Today in coding, we covered links, images, and Git commit messages. The HTML part is relatively straightforward, as I’ve had previous experience with it. However, I need to put in more effort regarding Git commit messages. These messages are essential for describing changes in a Git repository. When you make a commit in Git, you are essentially saving a snapshot of the project’s files at that moment, and the commit message serves to explain what changes were made and why. Unfortunately, I struggle with articulating the “how” and “why” of the changes I’ve made to my code, especially if they are complex or need to be explained in a way others can easily understand. I have problems articulating myself regularly, so doing it in a short commit message is frustrating.

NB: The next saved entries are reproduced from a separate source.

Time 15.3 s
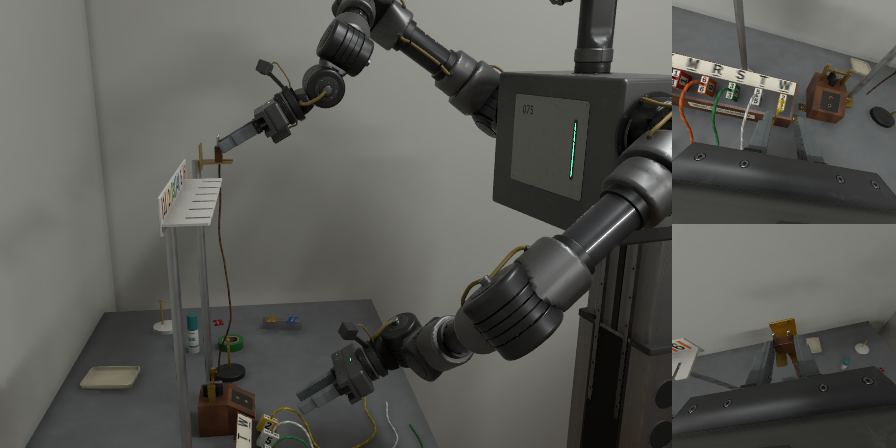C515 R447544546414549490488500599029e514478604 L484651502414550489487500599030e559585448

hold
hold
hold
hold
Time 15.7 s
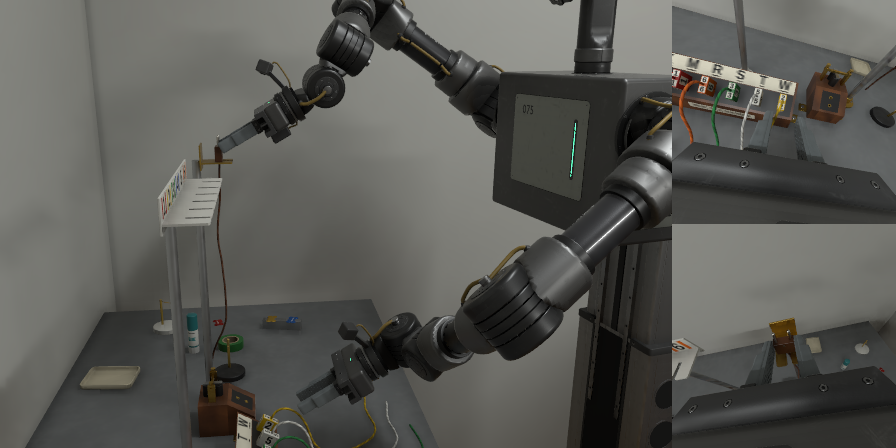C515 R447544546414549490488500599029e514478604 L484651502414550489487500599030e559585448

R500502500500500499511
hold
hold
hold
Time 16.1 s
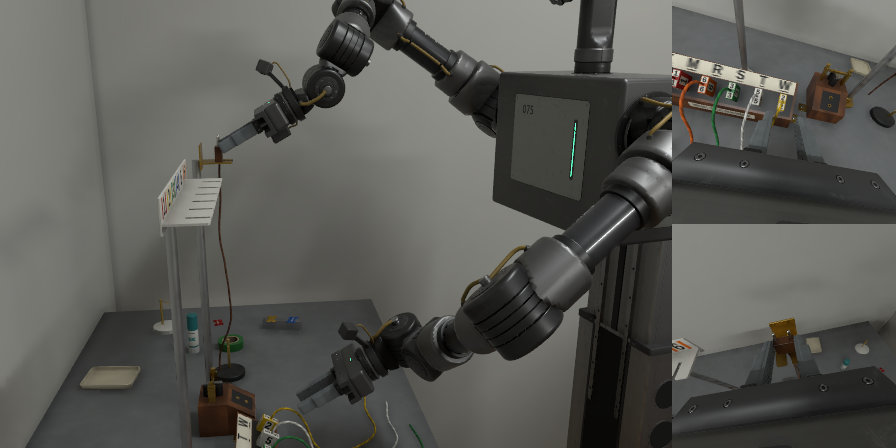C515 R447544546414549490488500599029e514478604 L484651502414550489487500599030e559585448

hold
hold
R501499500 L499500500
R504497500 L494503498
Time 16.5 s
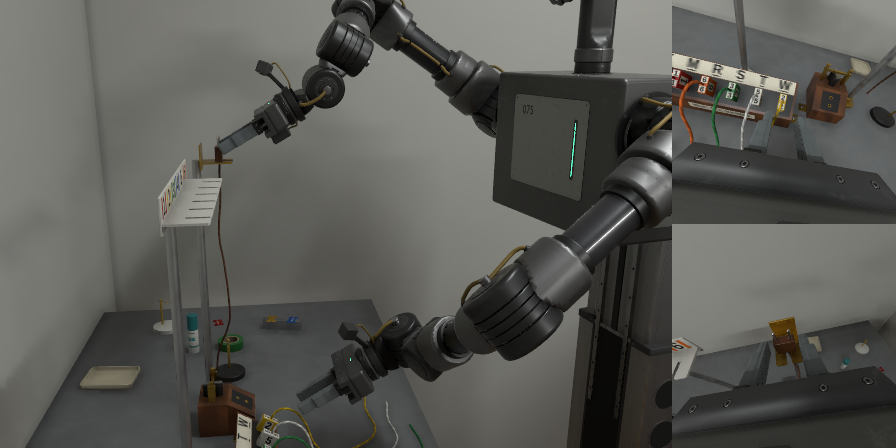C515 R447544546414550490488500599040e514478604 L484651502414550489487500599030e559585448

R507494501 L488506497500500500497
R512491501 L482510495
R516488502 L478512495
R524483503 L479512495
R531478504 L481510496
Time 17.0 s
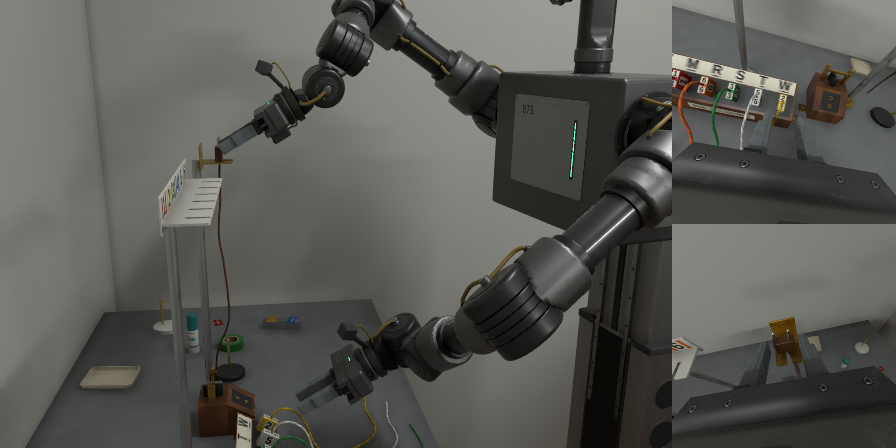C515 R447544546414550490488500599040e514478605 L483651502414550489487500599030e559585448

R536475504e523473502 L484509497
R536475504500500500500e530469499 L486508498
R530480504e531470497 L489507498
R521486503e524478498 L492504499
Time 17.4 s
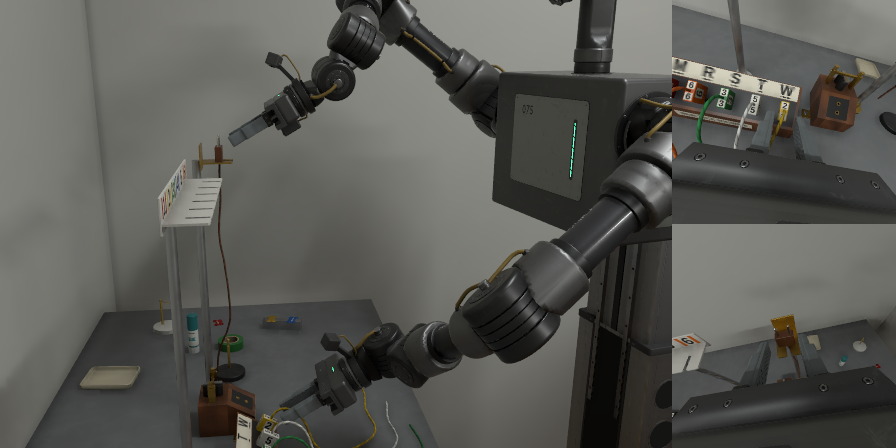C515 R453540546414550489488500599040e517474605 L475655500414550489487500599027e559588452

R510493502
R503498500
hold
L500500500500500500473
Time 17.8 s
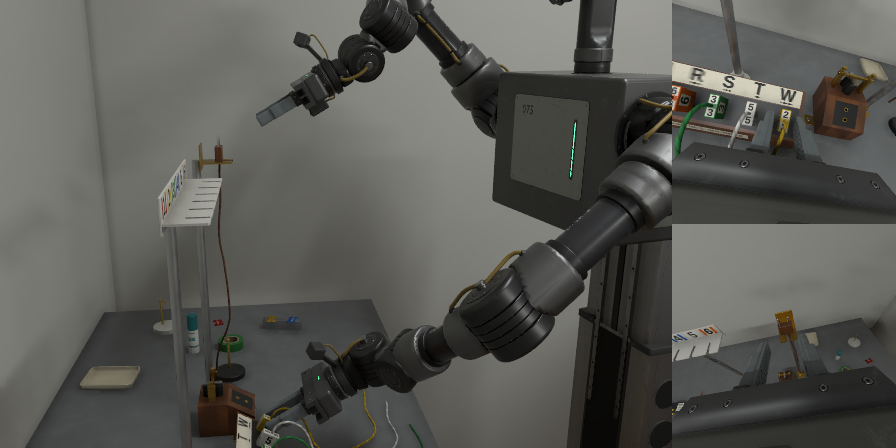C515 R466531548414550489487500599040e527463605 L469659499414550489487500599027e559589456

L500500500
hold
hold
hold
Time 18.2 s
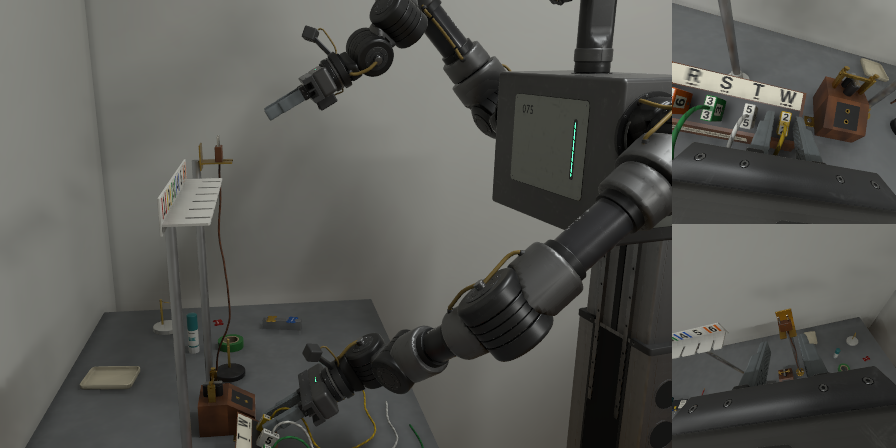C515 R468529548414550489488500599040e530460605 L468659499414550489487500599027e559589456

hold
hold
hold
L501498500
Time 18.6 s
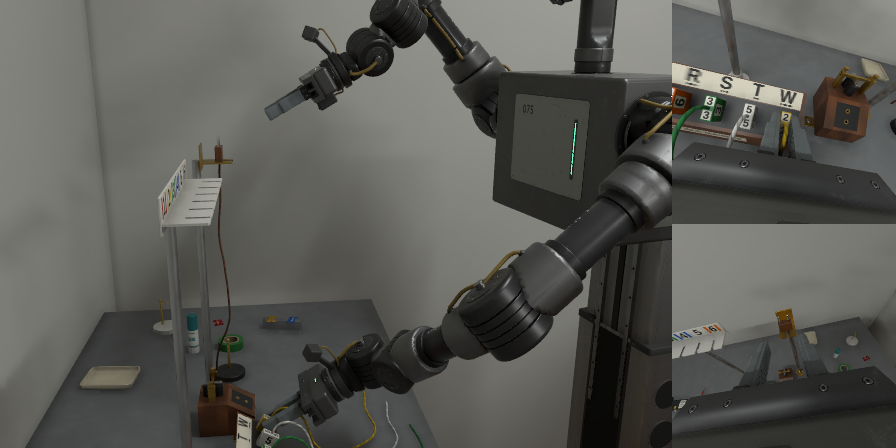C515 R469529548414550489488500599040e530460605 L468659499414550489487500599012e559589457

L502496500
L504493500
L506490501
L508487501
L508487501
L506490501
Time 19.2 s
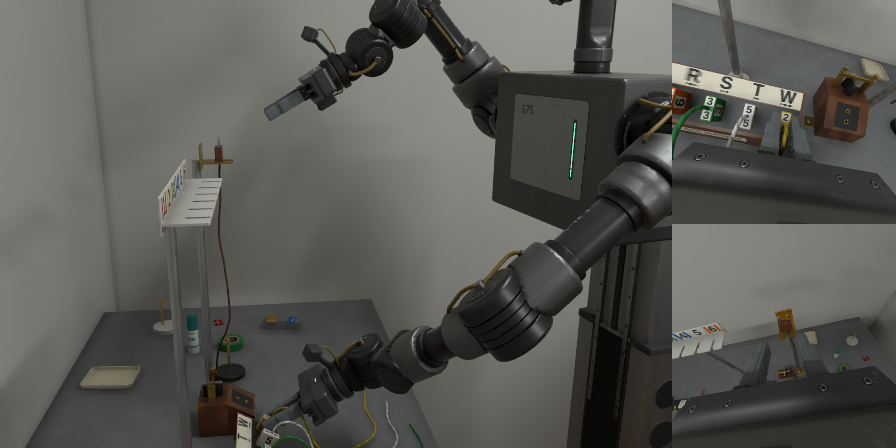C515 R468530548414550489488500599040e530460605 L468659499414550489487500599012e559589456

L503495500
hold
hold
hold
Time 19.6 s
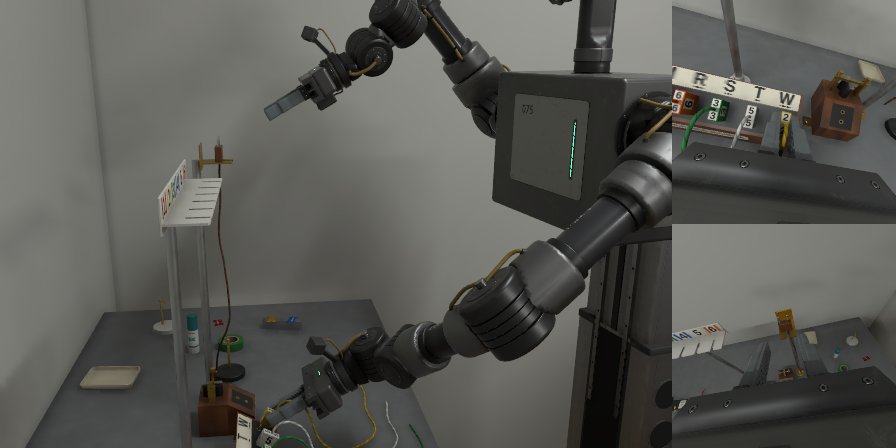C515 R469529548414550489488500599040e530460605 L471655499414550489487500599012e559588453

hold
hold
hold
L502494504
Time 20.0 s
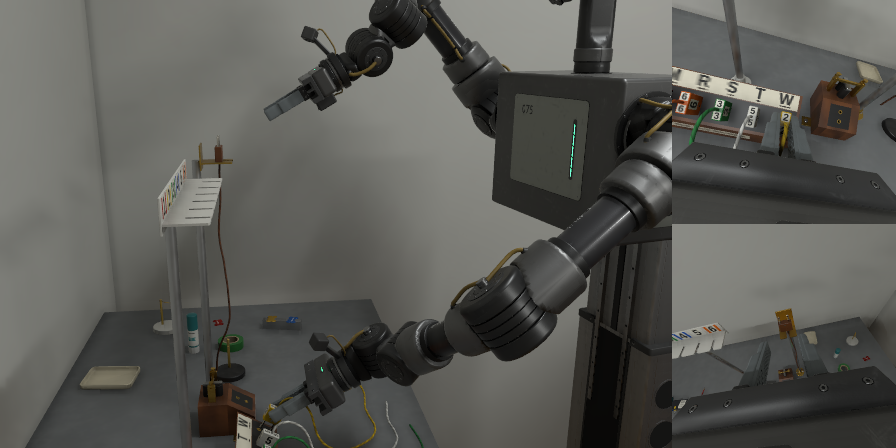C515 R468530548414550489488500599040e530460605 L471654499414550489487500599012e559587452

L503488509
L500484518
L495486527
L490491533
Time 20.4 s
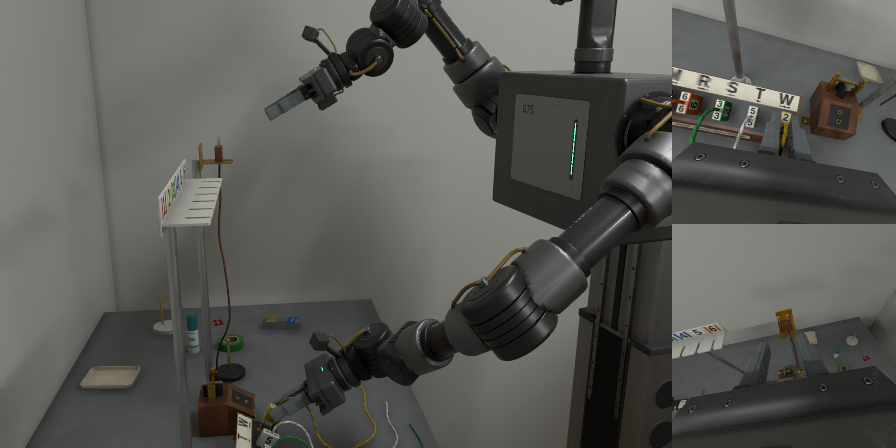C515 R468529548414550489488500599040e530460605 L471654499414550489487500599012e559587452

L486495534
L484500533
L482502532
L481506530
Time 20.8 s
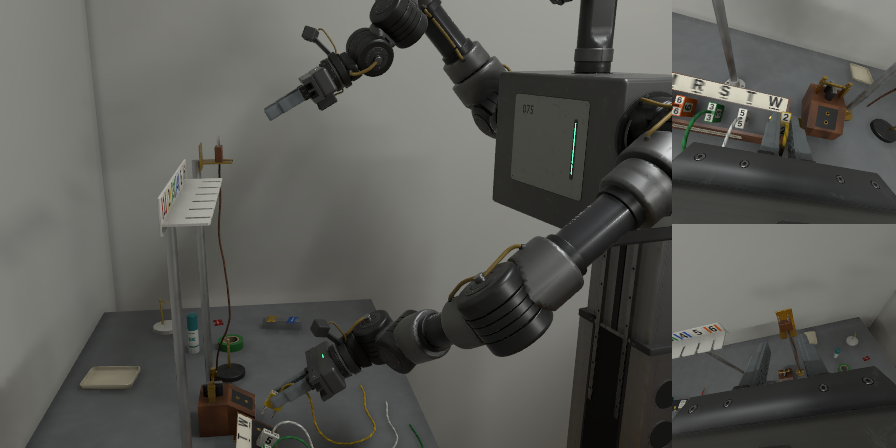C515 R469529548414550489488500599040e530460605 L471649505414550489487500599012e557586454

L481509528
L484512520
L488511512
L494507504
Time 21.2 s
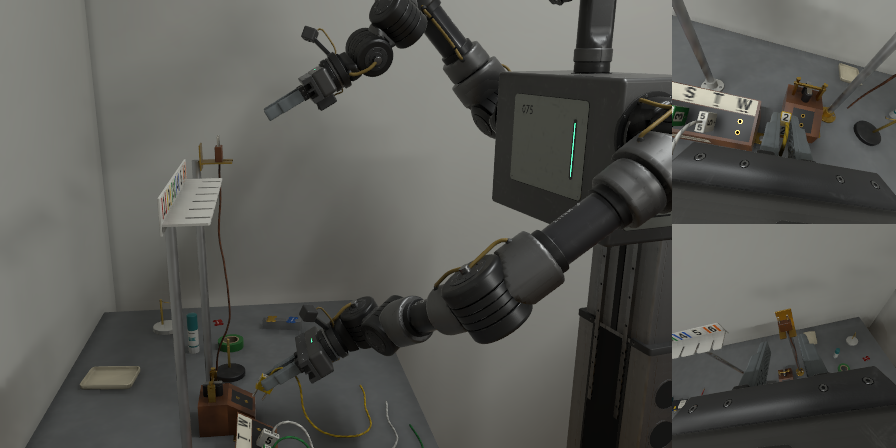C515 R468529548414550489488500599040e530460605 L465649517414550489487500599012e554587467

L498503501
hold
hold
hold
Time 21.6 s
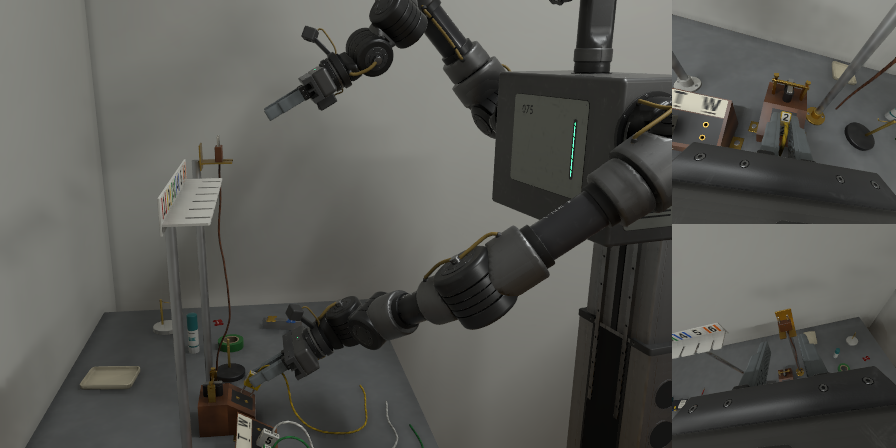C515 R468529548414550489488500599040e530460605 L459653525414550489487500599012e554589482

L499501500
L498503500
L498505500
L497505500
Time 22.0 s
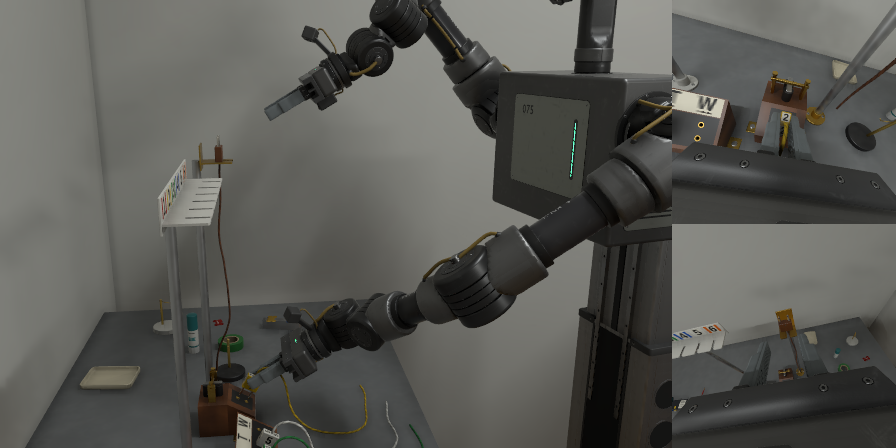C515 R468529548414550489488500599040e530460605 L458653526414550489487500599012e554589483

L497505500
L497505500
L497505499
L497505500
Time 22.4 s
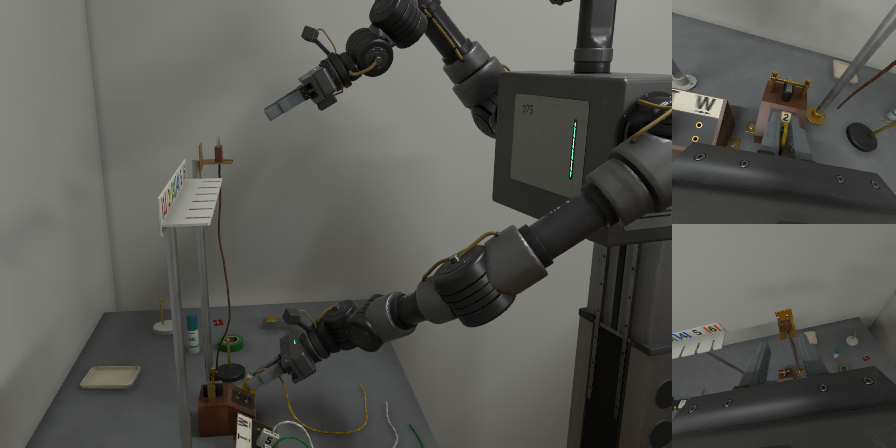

Sometimes, I still feel that I’m dissociating. I want to talk about my dissociative disorder with my therapist today, but I’m not sure how to approach the subject. I’ve been feeling frustrated because I’m struggling to remember things, and I think it might be connected to how I sometimes feel disconnected from myself or what’s happening around me. Especially if I disagree with someone, I may just dissociate rather than be present. Then, I don’t fully remember what was said or done during the conversation. I sometimes feel like I have blocks of time in a day that I don’t remember. It’s been tough to bring this up because I don’t always have the words to explain what’s happening.
I also dissociate when things are hard. When I’m coding, and I feel that it is too difficult, I may dissociate. This has made my coding more difficult. I want to deal with difficult situations without dissociating so I have a better view and understanding of what I’m doing or trying to learn. I can and have dissociated while I’m writing, too. Later, I can read what I wrote and not remember it or have it feel like someone else wrote it. It’s confusing and makes me feel even more distant from myself.
I know I need to ground myself and do this several times daily. I stop and become aware or mindful of my surroundings to make myself present. The problem is when I dissociate, and I’m not fully aware that I dissociated. It makes it harder to come out of dissociation and into the present time.
It’s later in the day. After speaking with my therapist, I gained some insight into my dissociation. I also learned the importance of practicing grounding techniques to help anchor myself in the present moment, which can be beneficial for preventing or managing dissociation. Additionally, my therapist suggested journaling as a way to process my feelings before, during, and after experiencing dissociation. He also suggested taking a break to meditate. I have tried that before but never stuck with it.
Alex just prepared a small bowl of rice and spam for me. It was decent. I don’t usually eat spam, but I appreciated the gesture. I need to get back to coding. I’m uncertain about what’s on the menu for dinner tonight. We initially considered a gluten-containing dish after Alex mentioned he had work today. However, we later discovered that he was joking, so now we need to come up with an alternative gluten-free option.